The ChromeBox's firmware consists of two main parts: the firmware itself (coreboot), and the Legacy BIOS (SeaBIOS). Users running a dual-boot configuration only need be concerned with updating the Legacy BIOS portion. Users running a standalone setup should update the custom coreboot firmware only, as it already contains an updated SeaBIOS payload, which is not able to be updated separately.

6.1 Updating the Legacy BIOS

Dual-boot users should simply boot to ChromeOS and re-download/re-run the setup script, choosing the Update Legacy BIOS option under the Dual Boot heading.

6.2 Updating Coreboot

Standalone users should also re-download/re-run the setup script, but instead choosing the coreboot firmware install/update option under the Standalone heading. As of v3.0, the script can be run under any version of Linux with a full bash shell. As OpenELEC does not have a full bash shell, OE users will need to use the standalone firmware update script, as described in this forum post.

6.3 Restoring the Stock Firmware

If you have used the ChromeBox Setup Script's Standalone setup option, or otherwise manually updated the ChromeBox's firmware with a custom coreboot build, it is necessary to restore the stock firmware before performing a factory reset to re-load ChromeOS.

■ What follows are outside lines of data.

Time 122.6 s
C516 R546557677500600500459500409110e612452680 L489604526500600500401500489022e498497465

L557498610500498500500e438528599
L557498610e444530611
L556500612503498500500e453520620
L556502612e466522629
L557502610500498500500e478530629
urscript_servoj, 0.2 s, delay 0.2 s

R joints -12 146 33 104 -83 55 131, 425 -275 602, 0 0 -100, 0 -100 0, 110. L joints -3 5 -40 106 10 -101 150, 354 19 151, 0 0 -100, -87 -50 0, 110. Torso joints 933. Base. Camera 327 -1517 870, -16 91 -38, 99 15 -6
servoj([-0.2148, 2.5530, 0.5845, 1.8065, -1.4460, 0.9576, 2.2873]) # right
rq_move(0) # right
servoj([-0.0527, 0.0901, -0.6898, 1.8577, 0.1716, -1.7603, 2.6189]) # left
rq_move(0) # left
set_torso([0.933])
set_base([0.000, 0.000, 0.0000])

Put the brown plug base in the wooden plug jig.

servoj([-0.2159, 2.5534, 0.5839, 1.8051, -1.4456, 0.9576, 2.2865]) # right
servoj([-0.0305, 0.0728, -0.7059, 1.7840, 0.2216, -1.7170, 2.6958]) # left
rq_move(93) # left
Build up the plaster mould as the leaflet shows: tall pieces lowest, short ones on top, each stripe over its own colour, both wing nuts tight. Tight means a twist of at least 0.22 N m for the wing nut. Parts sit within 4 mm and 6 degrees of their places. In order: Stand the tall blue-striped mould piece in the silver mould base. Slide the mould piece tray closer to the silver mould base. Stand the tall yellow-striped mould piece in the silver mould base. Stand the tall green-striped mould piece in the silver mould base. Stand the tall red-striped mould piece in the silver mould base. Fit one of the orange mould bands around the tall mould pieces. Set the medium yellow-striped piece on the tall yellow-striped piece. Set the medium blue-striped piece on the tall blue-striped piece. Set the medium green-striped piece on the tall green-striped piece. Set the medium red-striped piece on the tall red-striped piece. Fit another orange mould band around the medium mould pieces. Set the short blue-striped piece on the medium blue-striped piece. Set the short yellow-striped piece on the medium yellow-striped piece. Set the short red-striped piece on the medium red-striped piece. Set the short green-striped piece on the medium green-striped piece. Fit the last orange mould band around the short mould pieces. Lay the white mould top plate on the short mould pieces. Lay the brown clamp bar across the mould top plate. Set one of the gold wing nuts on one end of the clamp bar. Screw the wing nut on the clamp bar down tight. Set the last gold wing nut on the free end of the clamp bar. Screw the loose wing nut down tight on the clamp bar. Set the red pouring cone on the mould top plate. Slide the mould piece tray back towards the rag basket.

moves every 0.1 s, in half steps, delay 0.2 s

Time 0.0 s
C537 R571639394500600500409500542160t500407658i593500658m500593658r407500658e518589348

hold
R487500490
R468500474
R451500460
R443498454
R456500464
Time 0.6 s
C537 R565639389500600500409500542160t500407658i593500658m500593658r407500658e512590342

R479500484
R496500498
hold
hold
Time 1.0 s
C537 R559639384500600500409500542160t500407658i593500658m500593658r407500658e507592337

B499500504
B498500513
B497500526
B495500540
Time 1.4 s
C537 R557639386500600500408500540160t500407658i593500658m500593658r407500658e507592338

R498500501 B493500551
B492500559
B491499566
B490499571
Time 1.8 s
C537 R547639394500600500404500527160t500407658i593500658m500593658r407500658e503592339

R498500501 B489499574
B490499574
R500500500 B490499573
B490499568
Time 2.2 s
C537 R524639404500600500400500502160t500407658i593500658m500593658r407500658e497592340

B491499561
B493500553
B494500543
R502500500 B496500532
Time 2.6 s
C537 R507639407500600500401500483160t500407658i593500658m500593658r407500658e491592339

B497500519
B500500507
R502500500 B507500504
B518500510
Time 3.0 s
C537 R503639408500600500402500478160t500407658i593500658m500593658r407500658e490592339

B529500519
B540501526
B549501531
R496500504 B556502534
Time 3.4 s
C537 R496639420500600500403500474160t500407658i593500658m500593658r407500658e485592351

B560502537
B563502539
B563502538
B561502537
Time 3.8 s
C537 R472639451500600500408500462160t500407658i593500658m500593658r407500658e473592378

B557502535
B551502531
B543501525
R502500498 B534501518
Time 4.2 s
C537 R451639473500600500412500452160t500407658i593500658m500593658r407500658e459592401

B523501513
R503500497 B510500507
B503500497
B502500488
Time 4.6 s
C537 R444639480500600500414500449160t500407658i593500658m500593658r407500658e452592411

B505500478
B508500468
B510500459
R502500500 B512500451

In order to do this, we will create a bootable USB stick with ChromiumOS (the open-source version of ChromeOS) and use that to re-flash the stock firmware, which you backed up before flashing the Coreboot firmware. If you didn't make a backup, we can use a copy extracted from Google's recovery image, but an actual backup is preferred.

  1. Create ChromiumOS USB Stick
    • Download the latest AMD64OS daily build from http://arnoldthebat.co.uk/wordpress/chromium-os/. Be sure it's the 64-bit (AMD64OS) version, and the image version (.img.7z) and not the virtual machine version (.vdi.7z). Example: Camd64OS-20140527010101.img.7z
    • Follow the instructions at the link above to extract and copy the image onto a USB disk. You will need at least a 4GB drive, and the contents of it will be erased. Do NOT use the same USB stick that you used for your firmware backup
  2. Get a ChromiumOS Shell Prompt
    • Connect the ChromiumOS USB stick to the ChromeBox, power on, and select the USB stick from the boot menu. Boot into ChromiumOS
    • Open a shell the same way as in ChromeOS: [CTRL]-[ALT]-[F2] and login as user 'chronos' with password 'password'
  3. Copy firmware backup file
    • If you have your firmware backup on USB, connect it now, then run the following commands from the shell prompt
      mkdir /tmp/usb
      sudo mount /dev/sdc /tmp/usb (If this fails, use /dev/sdc1 instead of /dev/sdc)
      cp /tmp/usb/stock-firmware.rom ./
      sudo umount /tmp/usb
    • If you don't have a firmware backup, then run the following command to download one extracted from the recovery image
      (Asus) curl -L -o stock-firmware.rom https://db.tt/sLQL9i1p
      ( HP ) curl -L -o stock-firmware.rom https://db.tt/8NmzlrZ6
      (Acer) curl -L -o stock-firmware.rom https://db.tt/Nh5EeEti
      (Dell) curl -L -o stock-firmware.rom https://db.tt/IXLtQ097
  4. Restore stock firmware
    • After completing the above, then run the following commands from the shell prompt
      sudo flashrom -w stock-firmware.rom
    • Assuming it is successful, then:
      sudo poweroff

You can now remove the ChromiumOS USB drive (and firmware backup USB drive). Proceed to Perform_a_Factory_Reset above to restore/reload ChromeOS.